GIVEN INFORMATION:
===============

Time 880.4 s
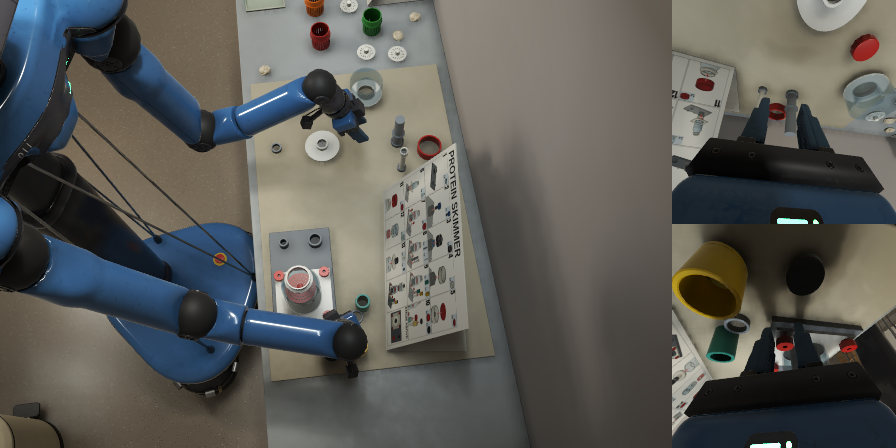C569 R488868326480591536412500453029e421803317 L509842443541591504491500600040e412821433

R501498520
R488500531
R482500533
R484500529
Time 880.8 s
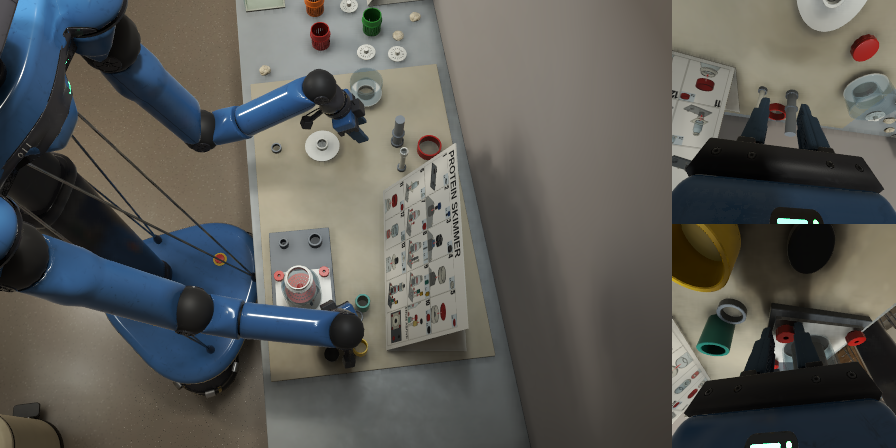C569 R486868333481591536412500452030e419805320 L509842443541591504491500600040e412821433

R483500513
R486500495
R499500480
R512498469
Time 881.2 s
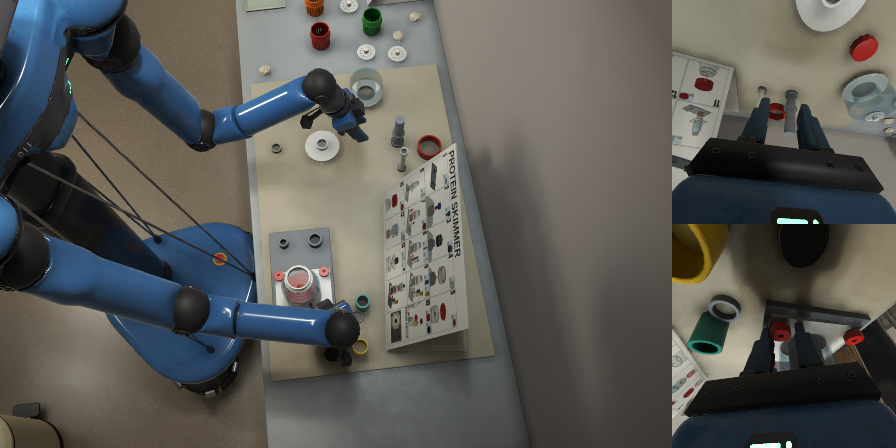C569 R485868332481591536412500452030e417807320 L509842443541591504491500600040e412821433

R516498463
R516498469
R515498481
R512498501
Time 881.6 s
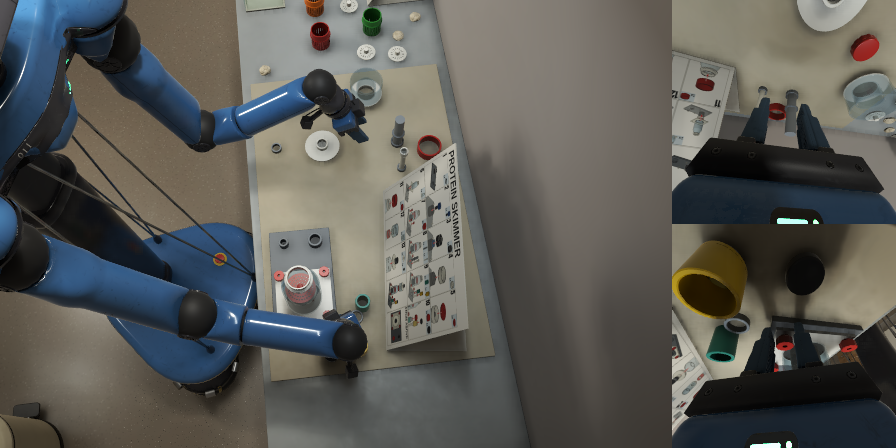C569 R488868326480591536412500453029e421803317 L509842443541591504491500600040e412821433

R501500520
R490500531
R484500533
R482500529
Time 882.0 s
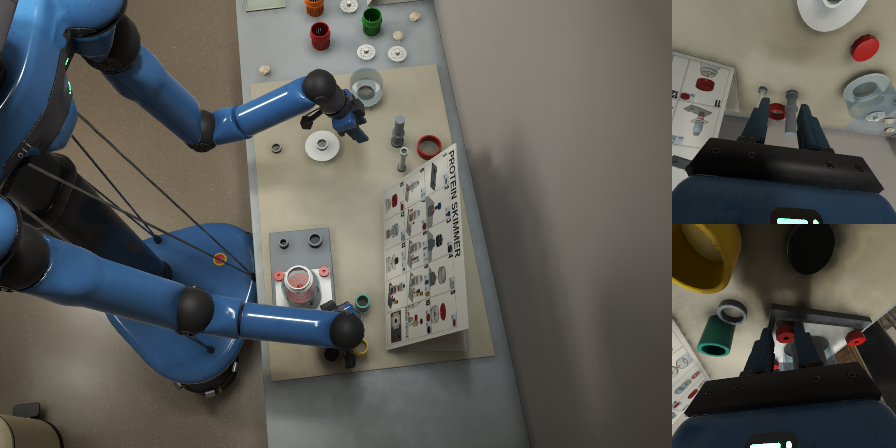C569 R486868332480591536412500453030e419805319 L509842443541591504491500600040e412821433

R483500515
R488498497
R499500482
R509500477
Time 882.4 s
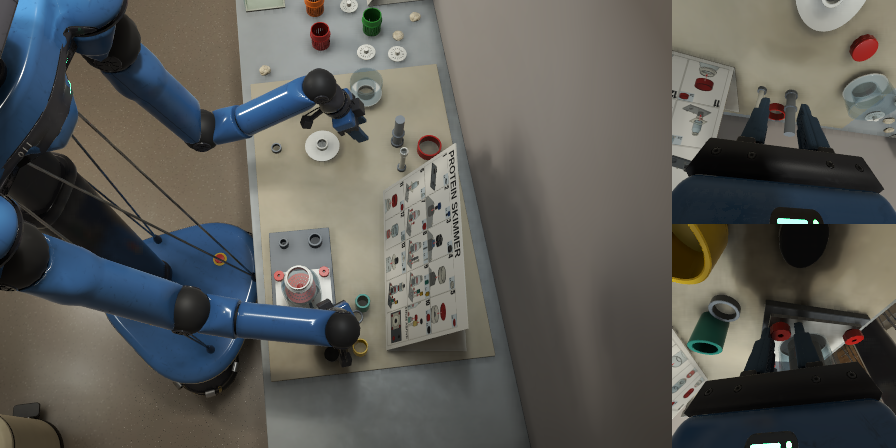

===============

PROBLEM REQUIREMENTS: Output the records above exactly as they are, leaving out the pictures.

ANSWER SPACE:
Time 880.4 s
C569 R488868326480591536412500453029e421803317 L509842443541591504491500600040e412821433

R501498520
R488500531
R482500533
R484500529
Time 880.8 s
C569 R486868333481591536412500452030e419805320 L509842443541591504491500600040e412821433

R483500513
R486500495
R499500480
R512498469
Time 881.2 s
C569 R485868332481591536412500452030e417807320 L509842443541591504491500600040e412821433

R516498463
R516498469
R515498481
R512498501
Time 881.6 s
C569 R488868326480591536412500453029e421803317 L509842443541591504491500600040e412821433

R501500520
R490500531
R484500533
R482500529
Time 882.0 s
C569 R486868332480591536412500453030e419805319 L509842443541591504491500600040e412821433

R483500515
R488498497
R499500482
R509500477
Time 882.4 s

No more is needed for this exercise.